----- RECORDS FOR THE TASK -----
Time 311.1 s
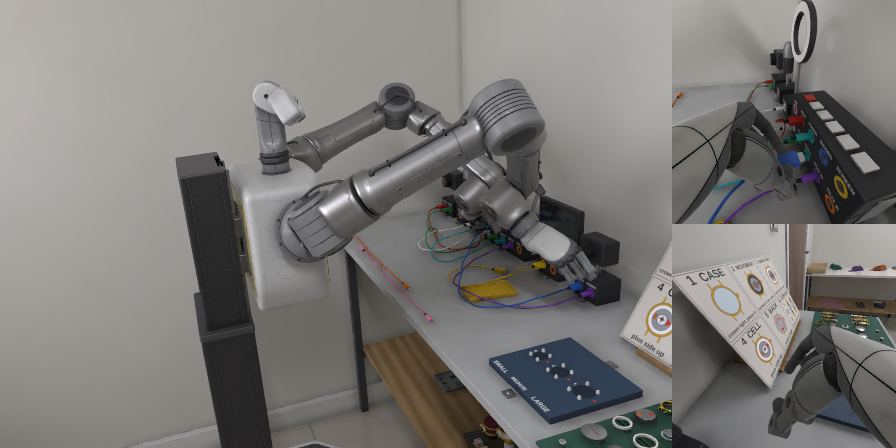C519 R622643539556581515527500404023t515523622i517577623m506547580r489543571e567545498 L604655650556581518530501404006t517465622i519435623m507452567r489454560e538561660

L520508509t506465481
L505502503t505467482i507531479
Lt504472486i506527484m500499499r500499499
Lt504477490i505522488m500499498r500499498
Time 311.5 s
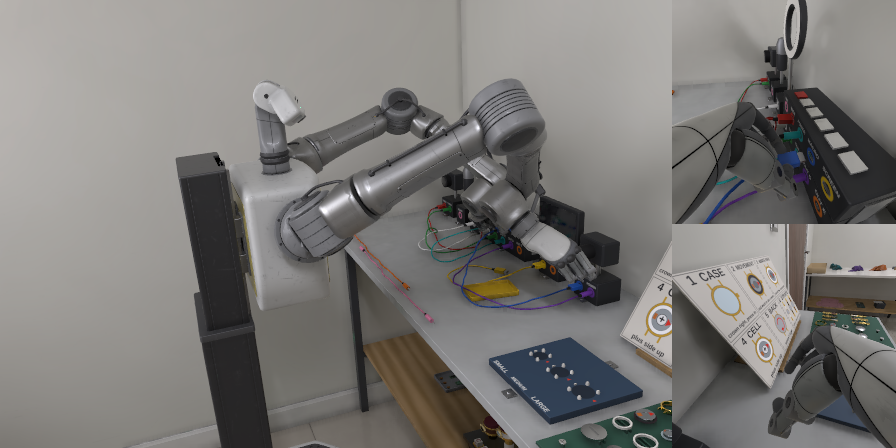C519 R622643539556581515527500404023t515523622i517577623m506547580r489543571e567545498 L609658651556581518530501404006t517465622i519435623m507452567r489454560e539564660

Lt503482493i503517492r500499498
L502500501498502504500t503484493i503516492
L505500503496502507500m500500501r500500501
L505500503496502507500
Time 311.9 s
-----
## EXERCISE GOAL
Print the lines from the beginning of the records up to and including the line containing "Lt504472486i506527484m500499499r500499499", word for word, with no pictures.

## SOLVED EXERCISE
Time 311.1 s
C519 R622643539556581515527500404023t515523622i517577623m506547580r489543571e567545498 L604655650556581518530501404006t517465622i519435623m507452567r489454560e538561660

L520508509t506465481
L505502503t505467482i507531479
Lt504472486i506527484m500499499r500499499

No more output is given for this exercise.